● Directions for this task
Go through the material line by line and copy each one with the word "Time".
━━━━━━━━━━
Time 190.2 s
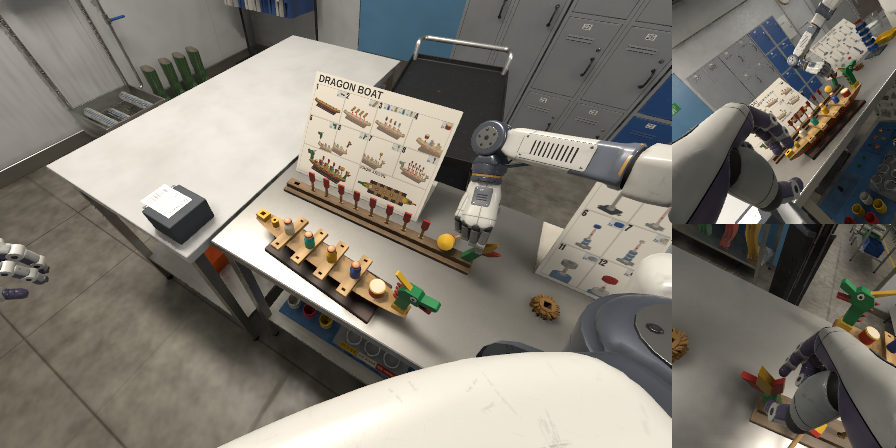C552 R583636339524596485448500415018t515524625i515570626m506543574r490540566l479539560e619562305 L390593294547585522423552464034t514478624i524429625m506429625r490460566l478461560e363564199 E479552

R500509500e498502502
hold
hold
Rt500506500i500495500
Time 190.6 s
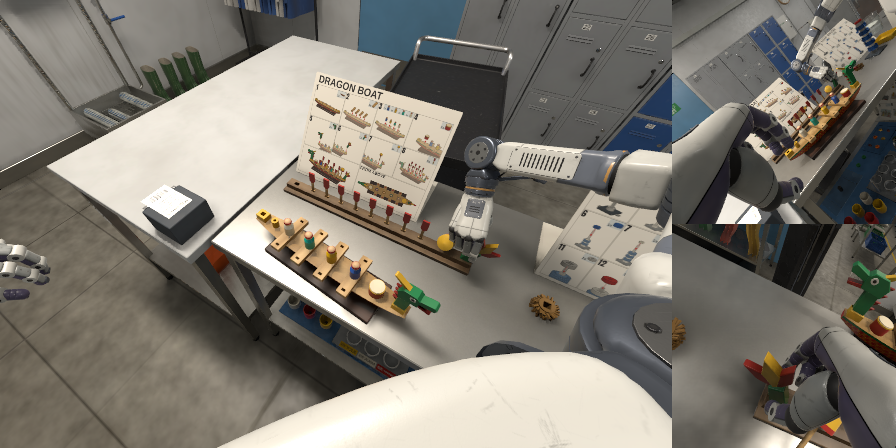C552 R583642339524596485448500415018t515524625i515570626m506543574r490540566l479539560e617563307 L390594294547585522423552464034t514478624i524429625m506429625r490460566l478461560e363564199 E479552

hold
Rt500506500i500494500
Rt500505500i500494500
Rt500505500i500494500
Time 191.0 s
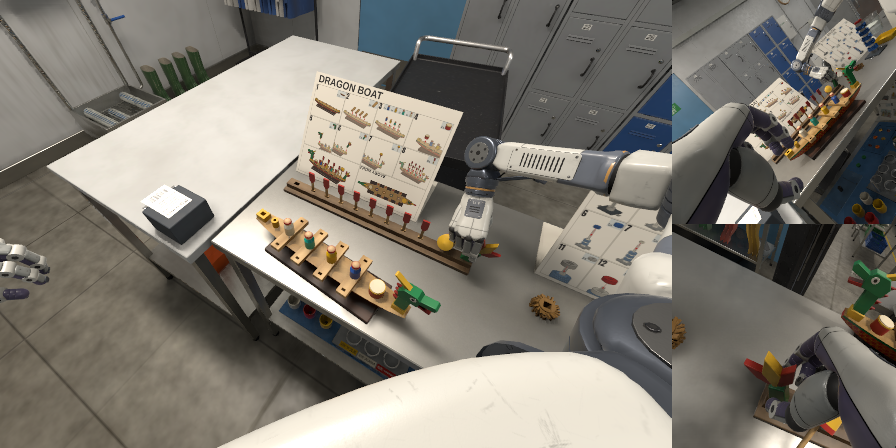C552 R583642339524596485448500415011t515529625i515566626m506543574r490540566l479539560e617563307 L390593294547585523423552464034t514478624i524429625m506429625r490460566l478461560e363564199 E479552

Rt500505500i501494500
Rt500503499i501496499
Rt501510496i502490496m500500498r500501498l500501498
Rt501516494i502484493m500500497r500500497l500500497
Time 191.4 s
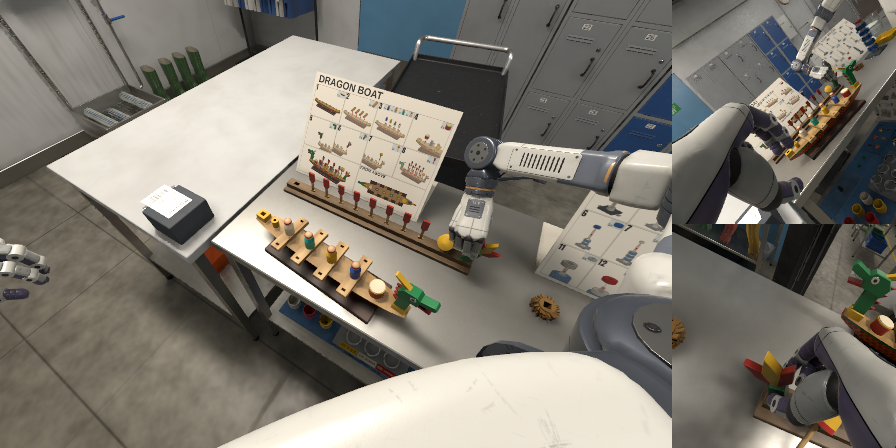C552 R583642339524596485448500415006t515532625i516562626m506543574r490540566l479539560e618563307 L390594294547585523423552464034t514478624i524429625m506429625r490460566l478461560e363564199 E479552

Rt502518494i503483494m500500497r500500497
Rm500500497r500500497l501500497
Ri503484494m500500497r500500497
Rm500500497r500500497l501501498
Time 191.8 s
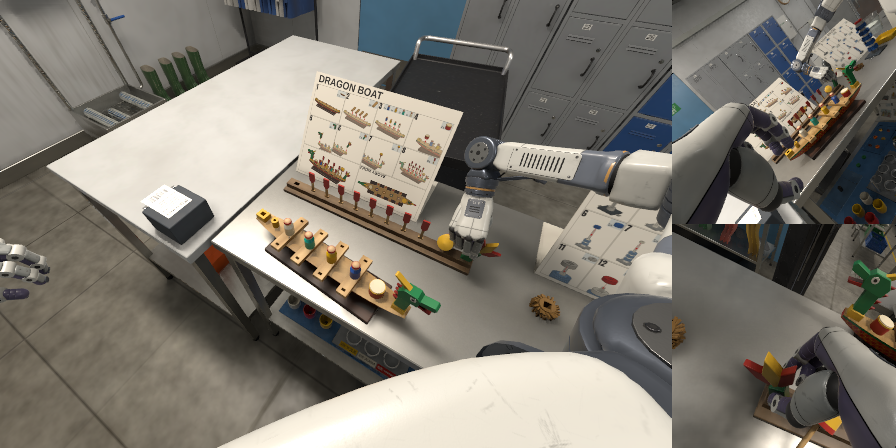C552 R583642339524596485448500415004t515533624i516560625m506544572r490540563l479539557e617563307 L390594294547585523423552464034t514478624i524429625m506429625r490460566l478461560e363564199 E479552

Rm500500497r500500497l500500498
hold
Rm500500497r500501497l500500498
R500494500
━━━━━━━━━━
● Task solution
Time 190.2 s
Time 190.6 s
Time 191.0 s
Time 191.4 s
Time 191.8 s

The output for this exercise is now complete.